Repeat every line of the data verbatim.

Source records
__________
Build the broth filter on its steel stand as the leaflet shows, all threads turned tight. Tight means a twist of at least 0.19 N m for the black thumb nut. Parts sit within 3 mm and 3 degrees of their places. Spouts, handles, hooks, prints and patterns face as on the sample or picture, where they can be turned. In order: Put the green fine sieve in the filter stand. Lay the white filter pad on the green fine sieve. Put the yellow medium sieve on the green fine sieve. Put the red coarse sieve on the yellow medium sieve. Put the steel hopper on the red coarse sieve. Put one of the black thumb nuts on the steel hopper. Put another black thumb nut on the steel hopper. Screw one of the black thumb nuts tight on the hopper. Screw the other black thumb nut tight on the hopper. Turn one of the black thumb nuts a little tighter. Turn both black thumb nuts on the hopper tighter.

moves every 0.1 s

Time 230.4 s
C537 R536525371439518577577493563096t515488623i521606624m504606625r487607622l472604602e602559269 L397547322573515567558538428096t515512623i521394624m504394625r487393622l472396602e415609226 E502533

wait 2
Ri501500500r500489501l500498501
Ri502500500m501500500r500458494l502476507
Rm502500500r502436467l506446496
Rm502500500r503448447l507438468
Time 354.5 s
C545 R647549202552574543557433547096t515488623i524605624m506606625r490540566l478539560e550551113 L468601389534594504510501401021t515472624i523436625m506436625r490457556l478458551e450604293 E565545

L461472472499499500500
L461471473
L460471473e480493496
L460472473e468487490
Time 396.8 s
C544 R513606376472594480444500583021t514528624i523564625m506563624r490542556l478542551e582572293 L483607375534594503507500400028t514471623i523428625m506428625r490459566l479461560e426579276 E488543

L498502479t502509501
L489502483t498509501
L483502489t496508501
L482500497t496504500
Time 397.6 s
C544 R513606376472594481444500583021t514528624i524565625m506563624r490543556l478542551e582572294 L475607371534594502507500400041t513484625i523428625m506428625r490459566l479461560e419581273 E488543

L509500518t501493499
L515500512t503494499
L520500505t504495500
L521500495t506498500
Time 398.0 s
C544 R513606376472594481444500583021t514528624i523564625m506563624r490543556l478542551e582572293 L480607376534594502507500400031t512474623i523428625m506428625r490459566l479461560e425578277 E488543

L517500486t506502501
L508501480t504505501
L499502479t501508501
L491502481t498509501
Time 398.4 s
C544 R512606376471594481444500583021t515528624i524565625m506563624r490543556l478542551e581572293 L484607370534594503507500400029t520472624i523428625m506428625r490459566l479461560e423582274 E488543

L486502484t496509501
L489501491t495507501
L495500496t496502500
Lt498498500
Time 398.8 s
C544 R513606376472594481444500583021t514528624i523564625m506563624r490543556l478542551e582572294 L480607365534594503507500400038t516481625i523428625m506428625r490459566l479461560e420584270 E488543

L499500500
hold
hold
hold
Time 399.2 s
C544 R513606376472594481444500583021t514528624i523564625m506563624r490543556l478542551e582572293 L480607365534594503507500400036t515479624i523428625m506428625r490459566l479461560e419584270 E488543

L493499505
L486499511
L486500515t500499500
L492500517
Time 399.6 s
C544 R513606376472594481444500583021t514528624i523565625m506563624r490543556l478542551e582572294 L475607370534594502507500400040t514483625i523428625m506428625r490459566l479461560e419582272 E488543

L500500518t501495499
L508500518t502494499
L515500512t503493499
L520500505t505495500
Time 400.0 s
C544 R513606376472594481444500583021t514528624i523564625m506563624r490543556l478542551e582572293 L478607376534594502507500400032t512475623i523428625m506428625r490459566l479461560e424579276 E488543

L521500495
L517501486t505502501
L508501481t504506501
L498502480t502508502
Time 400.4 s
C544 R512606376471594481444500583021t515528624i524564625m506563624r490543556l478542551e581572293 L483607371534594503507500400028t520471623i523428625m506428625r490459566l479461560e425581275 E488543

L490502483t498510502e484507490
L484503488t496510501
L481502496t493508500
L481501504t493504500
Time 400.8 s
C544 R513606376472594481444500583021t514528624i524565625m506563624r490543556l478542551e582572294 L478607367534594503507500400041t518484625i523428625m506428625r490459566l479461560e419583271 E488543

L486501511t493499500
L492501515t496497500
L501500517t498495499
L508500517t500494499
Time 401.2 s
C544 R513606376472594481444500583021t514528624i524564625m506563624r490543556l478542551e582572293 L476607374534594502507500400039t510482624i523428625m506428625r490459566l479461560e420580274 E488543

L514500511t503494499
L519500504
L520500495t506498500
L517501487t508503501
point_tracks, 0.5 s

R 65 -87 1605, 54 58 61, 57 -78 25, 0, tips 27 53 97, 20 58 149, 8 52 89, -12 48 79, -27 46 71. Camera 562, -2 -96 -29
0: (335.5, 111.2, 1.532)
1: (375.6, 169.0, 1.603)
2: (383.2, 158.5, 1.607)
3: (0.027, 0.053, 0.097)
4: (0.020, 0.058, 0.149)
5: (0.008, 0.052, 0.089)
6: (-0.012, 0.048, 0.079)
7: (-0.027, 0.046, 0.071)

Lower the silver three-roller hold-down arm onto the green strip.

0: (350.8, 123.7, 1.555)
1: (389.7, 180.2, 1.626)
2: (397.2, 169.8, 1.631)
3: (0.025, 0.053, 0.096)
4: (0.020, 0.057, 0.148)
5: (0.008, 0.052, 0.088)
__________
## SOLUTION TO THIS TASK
Build the broth filter on its steel stand as the leaflet shows, all threads turned tight. Tight means a twist of at least 0.19 N m for the black thumb nut. Parts sit within 3 mm and 3 degrees of their places. Spouts, handles, hooks, prints and patterns face as on the sample or picture, where they can be turned. In order: Put the green fine sieve in the filter stand. Lay the white filter pad on the green fine sieve. Put the yellow medium sieve on the green fine sieve. Put the red coarse sieve on the yellow medium sieve. Put the steel hopper on the red coarse sieve. Put one of the black thumb nuts on the steel hopper. Put another black thumb nut on the steel hopper. Screw one of the black thumb nuts tight on the hopper. Screw the other black thumb nut tight on the hopper. Turn one of the black thumb nuts a little tighter. Turn both black thumb nuts on the hopper tighter.

moves every 0.1 s

Time 230.4 s
C537 R536525371439518577577493563096t515488623i521606624m504606625r487607622l472604602e602559269 L397547322573515567558538428096t515512623i521394624m504394625r487393622l472396602e415609226 E502533

wait 2
Ri501500500r500489501l500498501
Ri502500500m501500500r500458494l502476507
Rm502500500r502436467l506446496
Rm502500500r503448447l507438468
Time 354.5 s
C545 R647549202552574543557433547096t515488623i524605624m506606625r490540566l478539560e550551113 L468601389534594504510501401021t515472624i523436625m506436625r490457556l478458551e450604293 E565545

L461472472499499500500
L461471473
L460471473e480493496
L460472473e468487490
Time 396.8 s
C544 R513606376472594480444500583021t514528624i523564625m506563624r490542556l478542551e582572293 L483607375534594503507500400028t514471623i523428625m506428625r490459566l479461560e426579276 E488543

L498502479t502509501
L489502483t498509501
L483502489t496508501
L482500497t496504500
Time 397.6 s
C544 R513606376472594481444500583021t514528624i524565625m506563624r490543556l478542551e582572294 L475607371534594502507500400041t513484625i523428625m506428625r490459566l479461560e419581273 E488543

L509500518t501493499
L515500512t503494499
L520500505t504495500
L521500495t506498500
Time 398.0 s
C544 R513606376472594481444500583021t514528624i523564625m506563624r490543556l478542551e582572293 L480607376534594502507500400031t512474623i523428625m506428625r490459566l479461560e425578277 E488543

L517500486t506502501
L508501480t504505501
L499502479t501508501
L491502481t498509501
Time 398.4 s
C544 R512606376471594481444500583021t515528624i524565625m506563624r490543556l478542551e581572293 L484607370534594503507500400029t520472624i523428625m506428625r490459566l479461560e423582274 E488543

L486502484t496509501
L489501491t495507501
L495500496t496502500
Lt498498500
Time 398.8 s
C544 R513606376472594481444500583021t514528624i523564625m506563624r490543556l478542551e582572294 L480607365534594503507500400038t516481625i523428625m506428625r490459566l479461560e420584270 E488543

L499500500
hold
hold
hold
Time 399.2 s
C544 R513606376472594481444500583021t514528624i523564625m506563624r490543556l478542551e582572293 L480607365534594503507500400036t515479624i523428625m506428625r490459566l479461560e419584270 E488543

L493499505
L486499511
L486500515t500499500
L492500517
Time 399.6 s
C544 R513606376472594481444500583021t514528624i523565625m506563624r490543556l478542551e582572294 L475607370534594502507500400040t514483625i523428625m506428625r490459566l479461560e419582272 E488543

L500500518t501495499
L508500518t502494499
L515500512t503493499
L520500505t505495500
Time 400.0 s
C544 R513606376472594481444500583021t514528624i523564625m506563624r490543556l478542551e582572293 L478607376534594502507500400032t512475623i523428625m506428625r490459566l479461560e424579276 E488543

L521500495
L517501486t505502501
L508501481t504506501
L498502480t502508502
Time 400.4 s
C544 R512606376471594481444500583021t515528624i524564625m506563624r490543556l478542551e581572293 L483607371534594503507500400028t520471623i523428625m506428625r490459566l479461560e425581275 E488543

L490502483t498510502e484507490
L484503488t496510501
L481502496t493508500
L481501504t493504500
Time 400.8 s
C544 R513606376472594481444500583021t514528624i524565625m506563624r490543556l478542551e582572294 L478607367534594503507500400041t518484625i523428625m506428625r490459566l479461560e419583271 E488543

L486501511t493499500
L492501515t496497500
L501500517t498495499
L508500517t500494499
Time 401.2 s
C544 R513606376472594481444500583021t514528624i524564625m506563624r490543556l478542551e582572293 L476607374534594502507500400039t510482624i523428625m506428625r490459566l479461560e420580274 E488543

L514500511t503494499
L519500504
L520500495t506498500
L517501487t508503501
point_tracks, 0.5 s

R 65 -87 1605, 54 58 61, 57 -78 25, 0, tips 27 53 97, 20 58 149, 8 52 89, -12 48 79, -27 46 71. Camera 562, -2 -96 -29
0: (335.5, 111.2, 1.532)
1: (375.6, 169.0, 1.603)
2: (383.2, 158.5, 1.607)
3: (0.027, 0.053, 0.097)
4: (0.020, 0.058, 0.149)
5: (0.008, 0.052, 0.089)
6: (-0.012, 0.048, 0.079)
7: (-0.027, 0.046, 0.071)

Lower the silver three-roller hold-down arm onto the green strip.

0: (350.8, 123.7, 1.555)
1: (389.7, 180.2, 1.626)
2: (397.2, 169.8, 1.631)
3: (0.025, 0.053, 0.096)
4: (0.020, 0.057, 0.148)
5: (0.008, 0.052, 0.088)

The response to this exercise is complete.